Lucien is gaping at the TV screen “Am I really seeing this?”

Ela barks a not-laugh “Let’s just go.”

They get on the elevator and push the button for the roof but between the fifth and sixth floor it grinds to a halt.  Ela manages to pry the doors open and Martialla and Duke use her as a stepping stool to crawl out onto the sixth floor.  They pull Ela up after them and they look for the stairs, but they have to duck into a room to avoid a few zombies shuffling down the hallway.  It happens to be the very room where Susan is broadcasting from, bright smile plastered on her face as all around her, hapless interns are struggling with zombies.

“The word we’ve been getting from the national wires is . . .” She frowns as Ela rushes into the shot “Hey! I’m doing a newscast here!”

“How do we get to the helipad?!”

Susan leans to try and get back in frame “You’re blocking my shot, get out of the way! We’re the only station with coverage of this crisis and I’m not going to let you ruin our exclusive.  This is my ticket out of this dump!  Go on, get!”

Ela grabs for her across the news desk “You’re the only station with coverage because everyone at all the other stations is dead! Your exclusive doesn’t mean dick because no one is watching it – THEY’RE ALL DEAD!”

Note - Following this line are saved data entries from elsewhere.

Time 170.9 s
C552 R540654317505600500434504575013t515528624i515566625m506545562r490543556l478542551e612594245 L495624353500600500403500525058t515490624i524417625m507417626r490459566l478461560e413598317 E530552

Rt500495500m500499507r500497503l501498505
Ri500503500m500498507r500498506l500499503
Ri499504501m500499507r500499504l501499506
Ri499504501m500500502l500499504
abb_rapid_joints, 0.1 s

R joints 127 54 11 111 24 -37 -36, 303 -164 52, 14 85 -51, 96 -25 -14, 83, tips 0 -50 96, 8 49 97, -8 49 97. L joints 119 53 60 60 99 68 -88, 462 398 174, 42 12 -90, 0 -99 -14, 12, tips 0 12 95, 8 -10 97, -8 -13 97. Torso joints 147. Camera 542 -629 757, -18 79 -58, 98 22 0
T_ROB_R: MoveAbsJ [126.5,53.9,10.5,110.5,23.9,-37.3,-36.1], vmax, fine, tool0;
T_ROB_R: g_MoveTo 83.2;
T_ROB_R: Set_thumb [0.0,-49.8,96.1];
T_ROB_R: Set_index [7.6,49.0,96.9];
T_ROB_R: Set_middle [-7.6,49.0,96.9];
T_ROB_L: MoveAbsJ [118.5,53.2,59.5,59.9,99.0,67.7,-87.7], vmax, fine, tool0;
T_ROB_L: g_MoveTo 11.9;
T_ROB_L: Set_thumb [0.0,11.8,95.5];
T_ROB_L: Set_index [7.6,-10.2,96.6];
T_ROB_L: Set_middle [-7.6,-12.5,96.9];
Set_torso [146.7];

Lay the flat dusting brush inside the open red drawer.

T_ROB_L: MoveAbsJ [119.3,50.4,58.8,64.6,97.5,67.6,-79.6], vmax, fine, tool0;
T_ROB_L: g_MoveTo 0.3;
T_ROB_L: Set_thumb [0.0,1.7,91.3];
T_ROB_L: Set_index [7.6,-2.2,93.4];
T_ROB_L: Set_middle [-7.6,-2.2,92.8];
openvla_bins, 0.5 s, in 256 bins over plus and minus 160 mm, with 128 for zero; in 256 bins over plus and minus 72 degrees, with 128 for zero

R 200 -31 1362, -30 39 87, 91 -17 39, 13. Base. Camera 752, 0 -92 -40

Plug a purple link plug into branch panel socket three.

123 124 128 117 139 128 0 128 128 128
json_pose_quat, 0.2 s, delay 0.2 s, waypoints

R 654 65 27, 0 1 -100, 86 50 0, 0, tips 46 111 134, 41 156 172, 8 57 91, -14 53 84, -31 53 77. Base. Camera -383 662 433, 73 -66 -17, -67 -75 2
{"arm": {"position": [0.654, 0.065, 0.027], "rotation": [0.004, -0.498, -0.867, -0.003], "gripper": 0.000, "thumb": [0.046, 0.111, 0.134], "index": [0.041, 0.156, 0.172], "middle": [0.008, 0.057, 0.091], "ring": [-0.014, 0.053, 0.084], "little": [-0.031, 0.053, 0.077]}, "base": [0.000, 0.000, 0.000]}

Susan slaps her hands away and tries to shove her out of the way “Get out of my shot!”

Ela grabs at her desperately “Just tell us how to get to the news copter and we can all get out of here together!  We’ll take you with us, just tell us how to get there. We can all get away!”

“Look, this is the story of a lifetime, I could get a local Emmy for this!  I’m not about to . . .”

A kid with a nose ring holding a clipboard wanders onto the set behind her, drinking a cup of coffee.

“Hey Susan, we lost the broadcast.”

She turns on him like a thundercloud “What?! What’s wrong, why did we lose the feed?!”

He takes a sip of coffee “Well, the camera guys are all dead, the people in the control room are dead, pretty much everyone on the crew is dead now except for me and you. And that guy over there. Okay, now it’s just me and you because that guy is dead now too.”

Ela leans in angrily “So how about that chopper?”


  1. I’m placing the Ela-pocalypse story on hold for October so I can present a special Ela Halloween story. This idea tested very poorly with focus groups. Please note that his takes place in 2002 before zombies were gauche. That’s how writing works right, your work is judged by the standards of the era it’s set in?